The lawsuit was filed on behalf of the American Family Association of Michigan, a non-profit organization that promotes the welfare of children through the preservation of the traditional family.
The lawsuit claims that Michigan State University (MSU) is in violation of the Marriage Amendment to Michigan’s Constitution, which provides that “the union of one man and one woman in marriage shall be the only agreement recognized as a marriage or similar union for any purpose,” and Michigan statutes that prohibit recognition of same-sex marriages. The language of the constitutional amendment was crafted by Patrick T. Gillen, Trial Counsel with the Law Center, and Gary Glenn, President of the American Family Association of Michigan and then adopted by Citizens for the Protection of Marriage, the group that led the successful 2004 campaign to amend the state constitution.
Richard Thompson, President and Chief Counsel of the Law Center, commented, “Clearly, this publicly funded university is thumbing its nose at the will of the people and the legislature by creating its own laws of marriage and divorce.”
Michigan State University provides benefits to same-sex domestic partners if they file a declaration of domestic partnership demonstrating that they: (1) are of the same sex and for that reason unable to marry each other under Michigan law; (2) are in a long term-committed relationship, have been in that relationship for six months and intend to remain together indefinitely; (3) are not legally married to others and neither has another domestic partner; (4) are at least 18 years of age and have capacity to contract; (5) are not related to one another closely enough to bar marriages in Michigan; (6) share a residence and have done so for more than 6 months; and (7) provide a signed “partnership agreement” that obligates each of the parties to provide support for one another, and provides for substantially equal divisions, upon termination of the relationship and any property acquired with those earnings.
MSU, by its own set of detailed rules also sets forth the process for obtaining what amounts to same sex divorces. The MSU employee who wishes to remove a former same-sex partner from benefits files an affidavit of termination of domestic partnership and registers the “life event” with MSU’s benefits department.
Patrick T. Gillen, the Law Center’s attorney handling the case said that MSU’s policy is a transparent effort to circumvent the Marriage Amendment and state law. According to Gillen, “The constitution and laws of Michigan are designed to protect marriage and refuse recognition to same-sex unions, including same-sex domestic partnerships. Common sense and history demonstrate the enduring value of the traditional family, and its vital role in promoting the good of spouses and children, as well as the common good of society. MSU is not free to disregard state law to promote its own definition of marriage and use state funds to promote its experiment with the family.”

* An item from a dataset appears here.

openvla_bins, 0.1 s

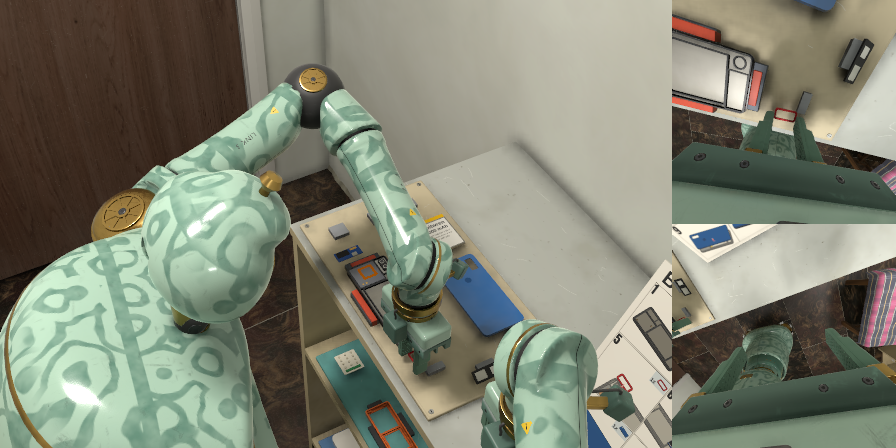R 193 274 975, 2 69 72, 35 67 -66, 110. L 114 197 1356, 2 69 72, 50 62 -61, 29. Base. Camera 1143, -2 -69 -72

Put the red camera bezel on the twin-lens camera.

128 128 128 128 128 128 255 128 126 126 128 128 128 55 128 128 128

The suit seeks a declaration that MSU’s decision to define and recognize same-sex domestic partnerships for the purpose of providing benefits to MSU-recognized same-sex domestic partners violates the constitution and laws of the State of Michigan. The Law Center also seeks an injunction preventing MSU from recognizing and subsidizing same-sex domestic partnerships through the provision of benefits paid for with state money.